I have heard Coleridge say that, in a fit of derangement, Lamb fancied
himself to be young Norval. He told me this in relation to one of his
poems.
If you will print my lines to him upon his _Album Verses_, I will
send you a corrected copy. You received his letters, I trust, which
Cuthbert took with him to town in October. I wish they had been more,
and wish, also, that I had more to tell you concerning him, and what
I have told were of more value. But it is from such fragments of
recollection, and such imperfect notices, that the materials for
biography must, for the most part, be collected.
=CHARLES LAMB=
1775-1834
TO SAMUEL TAYLOR COLERIDGE
_Temporary frenzy_
27 _May_, 1796.
. . . Coleridge! I know not what suffering scenes you have gone through
at Bristol. My life has been somewhat diversified of late. The six
weeks that finished last year and began this, your very humble servant
spent very agreeably in a madhouse, at Hoxton. I am got somewhat
rational now, and don't bite anyone. But mad I was! And many a vagary
my imagination played with me, enough to make a volume, if all were
told. My sonnets I have extended to the number of nine since I saw
you, and will some day communicate to you. I am beginning a poem
in blank verse, which, if I finish, I publish. . . . Coleridge! it may
convince you of my regards for you when I tell you my head ran on you
in my madness, as much almost as on another person, who I am inclined
to think was the more immediate cause of my temporary frenzy.
TO THE SAME
_A friend in need_
_Thursday, 11 June_, 1796.
. . . After all, you cannot, nor ever will, write anything with which I
shall be so delighted as what I have heard yourself repeat. You came
to town, and I saw you at a time when your heart was yet bleeding
with recent wounds. Like yourself, I was sore galled with disappointed
hope. You had
--many an holy lay
That, mourning, soothed the mourner on his way;
I had ears of sympathy to drink them in, and they yet vibrate pleasant
on the sense. When I read in your little volume your nineteenth
effusion, or the twenty-eighth or twenty-ninth, or what you call the
_Sigh_, I think I hear _you_ again. I image to myself the little smoky
room at the _Salutation and Cat_, where we have sat together through
the winter nights, beguiling the cares of life with Poesy. When you
left London, I felt a dismal void in my heart. I found myself cut off,
at one and the same time, from two most dear to me. 'How blest with
ye the path could I have trod of quiet life! ' In your conversation you
had blended so many pleasant fancies that they cheated me of my grief.
But in your absence the tide of melancholy rushed in again, and did
its worst mischief by overwhelming my reason.
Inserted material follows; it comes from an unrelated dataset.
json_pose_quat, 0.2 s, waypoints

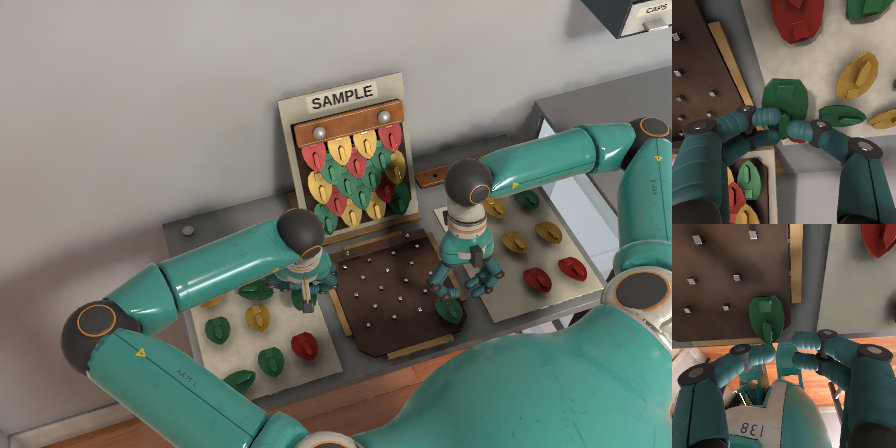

I have recovered, but
feel a stupor that makes me indifferent to the hopes and fears of
this life. I sometimes wish to introduce a religious turn of mind,
but habits are strong things, and my religious fervours are confined,
alas! to some fleeting moments of occasional solitary devotion. A
correspondence, opening with you, has roused me a little from my
lethargy, and made me conscious of existence. Indulge me in it: I will
not be very troublesome! At some future time I will amuse you with
an account, as full as my memory will permit, of the strange turn my
frenzy took. I look back upon it at times with a gloomy kind of envy:
for, while it lasted, I had many, many hours of pure happiness. Dream
not, Coleridge, of having tasted all the grandeur and wildness of
fancy till you have gone mad! All now seems to me vapid, comparatively
so.
TO THE SAME
_The tragedy_
27 _Sept_. 1796.
MY DEAREST FRIEND,
White, or some of my friends, or the public papers, by this time may
have informed you of the terrible calamities that have fallen on
our family. I will only give you the outlines: My poor dear, dearest
sister, in a fit of insanity, has been the death of our own mother. I
was at hand only time enough to snatch the knife out of her grasp. She
is at present in a madhouse, from whence I fear she must be moved to
an hospital. God has preserved to me my senses; I eat, and drink, and
sleep, and have my judgement, I believe, very sound. My poor father
was slightly wounded, and I am left to take care of him and my aunt.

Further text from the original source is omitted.